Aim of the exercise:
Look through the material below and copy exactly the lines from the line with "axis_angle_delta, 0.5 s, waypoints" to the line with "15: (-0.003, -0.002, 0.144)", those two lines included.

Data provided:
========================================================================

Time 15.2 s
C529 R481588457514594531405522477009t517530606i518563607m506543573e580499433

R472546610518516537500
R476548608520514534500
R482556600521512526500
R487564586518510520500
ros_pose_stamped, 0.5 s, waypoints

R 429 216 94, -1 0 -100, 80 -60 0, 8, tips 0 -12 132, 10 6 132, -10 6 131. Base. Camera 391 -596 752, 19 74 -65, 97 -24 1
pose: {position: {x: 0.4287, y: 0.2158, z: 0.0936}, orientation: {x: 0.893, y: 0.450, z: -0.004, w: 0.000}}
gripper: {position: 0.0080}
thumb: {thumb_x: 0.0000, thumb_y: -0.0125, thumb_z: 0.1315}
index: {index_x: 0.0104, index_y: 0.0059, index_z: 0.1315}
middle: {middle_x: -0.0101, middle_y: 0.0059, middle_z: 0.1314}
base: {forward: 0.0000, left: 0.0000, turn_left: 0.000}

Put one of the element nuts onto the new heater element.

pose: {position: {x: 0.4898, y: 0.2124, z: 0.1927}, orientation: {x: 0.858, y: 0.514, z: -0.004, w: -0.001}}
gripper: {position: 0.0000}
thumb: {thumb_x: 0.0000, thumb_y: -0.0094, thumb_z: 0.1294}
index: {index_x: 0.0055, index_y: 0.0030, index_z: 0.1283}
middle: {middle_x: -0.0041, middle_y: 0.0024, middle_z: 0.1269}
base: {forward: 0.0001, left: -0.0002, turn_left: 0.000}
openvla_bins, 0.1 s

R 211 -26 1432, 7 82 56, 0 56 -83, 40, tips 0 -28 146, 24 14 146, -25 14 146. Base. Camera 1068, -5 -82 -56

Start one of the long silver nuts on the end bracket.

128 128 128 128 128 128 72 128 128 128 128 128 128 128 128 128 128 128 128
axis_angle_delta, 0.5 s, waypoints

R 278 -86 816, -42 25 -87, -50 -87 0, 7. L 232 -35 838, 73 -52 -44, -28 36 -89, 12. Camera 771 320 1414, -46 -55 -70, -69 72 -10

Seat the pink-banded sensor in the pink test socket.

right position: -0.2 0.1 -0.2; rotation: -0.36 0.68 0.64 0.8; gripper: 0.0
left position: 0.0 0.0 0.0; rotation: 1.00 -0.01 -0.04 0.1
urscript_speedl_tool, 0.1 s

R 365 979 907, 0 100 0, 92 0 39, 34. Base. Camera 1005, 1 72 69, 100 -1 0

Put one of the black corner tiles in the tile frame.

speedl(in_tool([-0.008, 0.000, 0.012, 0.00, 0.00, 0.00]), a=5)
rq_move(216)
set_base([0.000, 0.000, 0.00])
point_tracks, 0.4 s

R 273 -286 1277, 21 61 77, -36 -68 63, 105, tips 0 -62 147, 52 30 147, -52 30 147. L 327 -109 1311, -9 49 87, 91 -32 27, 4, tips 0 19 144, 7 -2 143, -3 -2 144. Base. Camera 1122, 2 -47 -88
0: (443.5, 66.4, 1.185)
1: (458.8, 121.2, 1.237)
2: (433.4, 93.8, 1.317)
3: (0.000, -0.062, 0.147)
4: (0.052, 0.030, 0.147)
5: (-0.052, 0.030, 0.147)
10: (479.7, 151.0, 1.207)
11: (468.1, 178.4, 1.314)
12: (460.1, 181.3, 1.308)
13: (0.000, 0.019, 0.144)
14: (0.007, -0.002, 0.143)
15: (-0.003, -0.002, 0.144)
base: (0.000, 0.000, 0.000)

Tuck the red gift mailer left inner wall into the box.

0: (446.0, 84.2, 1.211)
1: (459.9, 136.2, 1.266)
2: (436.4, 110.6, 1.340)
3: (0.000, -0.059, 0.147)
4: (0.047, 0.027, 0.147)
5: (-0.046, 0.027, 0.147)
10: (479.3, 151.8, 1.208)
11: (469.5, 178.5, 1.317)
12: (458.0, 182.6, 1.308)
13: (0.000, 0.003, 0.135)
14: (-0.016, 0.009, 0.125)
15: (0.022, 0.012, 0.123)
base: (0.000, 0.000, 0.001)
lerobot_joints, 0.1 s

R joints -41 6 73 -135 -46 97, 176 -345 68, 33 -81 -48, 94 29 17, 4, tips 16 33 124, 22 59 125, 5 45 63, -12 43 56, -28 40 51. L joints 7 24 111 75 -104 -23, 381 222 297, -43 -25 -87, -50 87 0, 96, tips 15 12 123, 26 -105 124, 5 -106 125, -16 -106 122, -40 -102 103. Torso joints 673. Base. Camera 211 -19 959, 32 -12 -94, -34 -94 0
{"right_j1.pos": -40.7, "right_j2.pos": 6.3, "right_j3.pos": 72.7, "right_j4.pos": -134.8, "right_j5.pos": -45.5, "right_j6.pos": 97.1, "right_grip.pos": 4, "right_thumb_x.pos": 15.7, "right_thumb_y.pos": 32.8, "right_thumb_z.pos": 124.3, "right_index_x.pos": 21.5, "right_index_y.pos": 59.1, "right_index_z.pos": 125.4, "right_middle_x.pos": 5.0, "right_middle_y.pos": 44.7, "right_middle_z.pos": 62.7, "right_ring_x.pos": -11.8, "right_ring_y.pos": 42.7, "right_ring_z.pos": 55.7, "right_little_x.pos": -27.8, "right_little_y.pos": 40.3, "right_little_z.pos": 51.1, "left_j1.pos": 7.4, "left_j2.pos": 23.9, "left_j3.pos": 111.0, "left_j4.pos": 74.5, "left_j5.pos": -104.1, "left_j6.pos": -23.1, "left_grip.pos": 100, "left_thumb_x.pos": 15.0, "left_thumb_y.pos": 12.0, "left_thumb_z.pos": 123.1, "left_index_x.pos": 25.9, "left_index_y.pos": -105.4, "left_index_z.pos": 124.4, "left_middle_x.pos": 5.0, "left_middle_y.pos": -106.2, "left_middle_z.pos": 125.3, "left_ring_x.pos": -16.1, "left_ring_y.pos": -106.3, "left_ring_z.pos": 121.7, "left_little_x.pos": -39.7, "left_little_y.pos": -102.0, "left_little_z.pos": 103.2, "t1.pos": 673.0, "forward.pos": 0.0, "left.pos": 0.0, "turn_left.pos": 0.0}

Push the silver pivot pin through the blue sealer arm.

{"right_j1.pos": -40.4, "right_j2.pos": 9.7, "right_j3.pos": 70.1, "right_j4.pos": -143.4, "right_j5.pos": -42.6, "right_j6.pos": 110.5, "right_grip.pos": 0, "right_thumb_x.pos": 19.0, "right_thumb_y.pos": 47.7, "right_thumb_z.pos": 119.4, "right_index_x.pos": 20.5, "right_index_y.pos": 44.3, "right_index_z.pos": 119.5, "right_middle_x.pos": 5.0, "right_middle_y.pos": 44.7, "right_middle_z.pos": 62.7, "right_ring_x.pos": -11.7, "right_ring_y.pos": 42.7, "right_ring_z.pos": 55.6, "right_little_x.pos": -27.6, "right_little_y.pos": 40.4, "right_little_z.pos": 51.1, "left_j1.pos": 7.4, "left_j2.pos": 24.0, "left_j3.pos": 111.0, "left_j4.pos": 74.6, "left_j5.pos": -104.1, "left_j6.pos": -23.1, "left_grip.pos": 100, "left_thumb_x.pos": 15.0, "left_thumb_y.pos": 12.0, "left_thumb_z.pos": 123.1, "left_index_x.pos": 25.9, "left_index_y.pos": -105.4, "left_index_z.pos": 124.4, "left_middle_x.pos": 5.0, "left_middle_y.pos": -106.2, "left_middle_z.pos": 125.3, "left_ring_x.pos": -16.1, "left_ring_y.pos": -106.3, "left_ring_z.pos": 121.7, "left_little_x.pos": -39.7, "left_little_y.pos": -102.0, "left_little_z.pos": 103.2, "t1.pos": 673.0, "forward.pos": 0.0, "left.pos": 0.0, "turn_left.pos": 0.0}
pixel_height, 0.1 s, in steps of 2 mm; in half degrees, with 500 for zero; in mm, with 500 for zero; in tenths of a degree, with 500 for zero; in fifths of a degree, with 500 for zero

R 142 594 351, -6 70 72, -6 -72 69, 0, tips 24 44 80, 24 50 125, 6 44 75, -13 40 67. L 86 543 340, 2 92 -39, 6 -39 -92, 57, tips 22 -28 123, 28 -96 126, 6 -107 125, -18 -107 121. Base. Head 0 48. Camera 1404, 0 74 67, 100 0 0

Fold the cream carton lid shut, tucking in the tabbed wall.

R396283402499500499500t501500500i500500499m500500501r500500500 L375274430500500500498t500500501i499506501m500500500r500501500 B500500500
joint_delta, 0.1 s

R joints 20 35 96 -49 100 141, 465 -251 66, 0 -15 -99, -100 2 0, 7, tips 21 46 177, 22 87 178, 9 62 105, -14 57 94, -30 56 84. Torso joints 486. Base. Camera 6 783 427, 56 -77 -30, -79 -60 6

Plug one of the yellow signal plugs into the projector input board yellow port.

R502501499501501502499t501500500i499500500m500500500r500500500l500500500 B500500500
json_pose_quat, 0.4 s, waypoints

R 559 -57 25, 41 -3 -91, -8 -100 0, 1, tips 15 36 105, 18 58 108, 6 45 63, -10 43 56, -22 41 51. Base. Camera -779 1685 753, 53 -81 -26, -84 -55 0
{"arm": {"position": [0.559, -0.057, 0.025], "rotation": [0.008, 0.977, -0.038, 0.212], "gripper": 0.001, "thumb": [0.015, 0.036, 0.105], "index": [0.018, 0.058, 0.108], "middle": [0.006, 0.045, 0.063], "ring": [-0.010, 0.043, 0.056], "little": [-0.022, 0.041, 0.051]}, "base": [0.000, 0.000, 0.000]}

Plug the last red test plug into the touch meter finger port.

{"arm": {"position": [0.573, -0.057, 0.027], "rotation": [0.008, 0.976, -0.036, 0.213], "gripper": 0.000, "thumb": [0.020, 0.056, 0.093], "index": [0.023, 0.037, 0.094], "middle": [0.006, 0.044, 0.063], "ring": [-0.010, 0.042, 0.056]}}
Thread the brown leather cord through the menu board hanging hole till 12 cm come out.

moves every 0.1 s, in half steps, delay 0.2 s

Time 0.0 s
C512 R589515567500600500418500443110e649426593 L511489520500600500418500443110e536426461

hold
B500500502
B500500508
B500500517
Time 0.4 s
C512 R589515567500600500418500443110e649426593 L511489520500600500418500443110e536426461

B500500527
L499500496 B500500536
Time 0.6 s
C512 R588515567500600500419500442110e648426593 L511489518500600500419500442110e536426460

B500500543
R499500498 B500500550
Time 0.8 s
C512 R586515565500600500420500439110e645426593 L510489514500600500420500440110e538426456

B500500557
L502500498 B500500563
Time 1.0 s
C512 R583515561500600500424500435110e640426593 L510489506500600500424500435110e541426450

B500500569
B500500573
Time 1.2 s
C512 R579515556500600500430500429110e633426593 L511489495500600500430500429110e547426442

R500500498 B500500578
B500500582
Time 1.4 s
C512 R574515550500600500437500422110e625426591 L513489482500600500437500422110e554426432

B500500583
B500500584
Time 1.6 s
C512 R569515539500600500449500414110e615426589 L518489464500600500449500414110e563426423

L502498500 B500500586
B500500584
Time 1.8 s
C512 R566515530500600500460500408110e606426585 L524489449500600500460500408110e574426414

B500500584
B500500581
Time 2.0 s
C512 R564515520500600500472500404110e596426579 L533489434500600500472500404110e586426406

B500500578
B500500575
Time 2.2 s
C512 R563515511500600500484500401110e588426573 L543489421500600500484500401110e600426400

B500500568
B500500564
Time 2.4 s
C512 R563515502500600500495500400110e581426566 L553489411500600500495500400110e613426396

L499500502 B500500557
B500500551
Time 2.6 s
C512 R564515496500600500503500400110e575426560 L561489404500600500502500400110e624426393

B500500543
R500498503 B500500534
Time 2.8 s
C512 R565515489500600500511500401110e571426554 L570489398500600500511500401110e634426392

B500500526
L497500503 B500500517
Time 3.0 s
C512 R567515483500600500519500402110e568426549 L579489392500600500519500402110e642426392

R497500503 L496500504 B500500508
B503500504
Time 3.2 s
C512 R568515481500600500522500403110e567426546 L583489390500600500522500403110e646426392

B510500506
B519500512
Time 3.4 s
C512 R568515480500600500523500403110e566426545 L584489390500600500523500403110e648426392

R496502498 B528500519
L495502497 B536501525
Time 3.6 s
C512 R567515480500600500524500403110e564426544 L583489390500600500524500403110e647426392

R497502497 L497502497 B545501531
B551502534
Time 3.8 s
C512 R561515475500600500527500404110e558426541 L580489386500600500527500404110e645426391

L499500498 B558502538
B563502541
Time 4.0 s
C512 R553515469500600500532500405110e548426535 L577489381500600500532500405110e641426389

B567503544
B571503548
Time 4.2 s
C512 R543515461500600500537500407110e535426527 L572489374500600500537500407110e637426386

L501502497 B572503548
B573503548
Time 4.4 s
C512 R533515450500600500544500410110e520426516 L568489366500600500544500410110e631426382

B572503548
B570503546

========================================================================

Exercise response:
axis_angle_delta, 0.5 s, waypoints

R 278 -86 816, -42 25 -87, -50 -87 0, 7. L 232 -35 838, 73 -52 -44, -28 36 -89, 12. Camera 771 320 1414, -46 -55 -70, -69 72 -10

Seat the pink-banded sensor in the pink test socket.

right position: -0.2 0.1 -0.2; rotation: -0.36 0.68 0.64 0.8; gripper: 0.0
left position: 0.0 0.0 0.0; rotation: 1.00 -0.01 -0.04 0.1
urscript_speedl_tool, 0.1 s

R 365 979 907, 0 100 0, 92 0 39, 34. Base. Camera 1005, 1 72 69, 100 -1 0

Put one of the black corner tiles in the tile frame.

speedl(in_tool([-0.008, 0.000, 0.012, 0.00, 0.00, 0.00]), a=5)
rq_move(216)
set_base([0.000, 0.000, 0.00])
point_tracks, 0.4 s

R 273 -286 1277, 21 61 77, -36 -68 63, 105, tips 0 -62 147, 52 30 147, -52 30 147. L 327 -109 1311, -9 49 87, 91 -32 27, 4, tips 0 19 144, 7 -2 143, -3 -2 144. Base. Camera 1122, 2 -47 -88
0: (443.5, 66.4, 1.185)
1: (458.8, 121.2, 1.237)
2: (433.4, 93.8, 1.317)
3: (0.000, -0.062, 0.147)
4: (0.052, 0.030, 0.147)
5: (-0.052, 0.030, 0.147)
10: (479.7, 151.0, 1.207)
11: (468.1, 178.4, 1.314)
12: (460.1, 181.3, 1.308)
13: (0.000, 0.019, 0.144)
14: (0.007, -0.002, 0.143)
15: (-0.003, -0.002, 0.144)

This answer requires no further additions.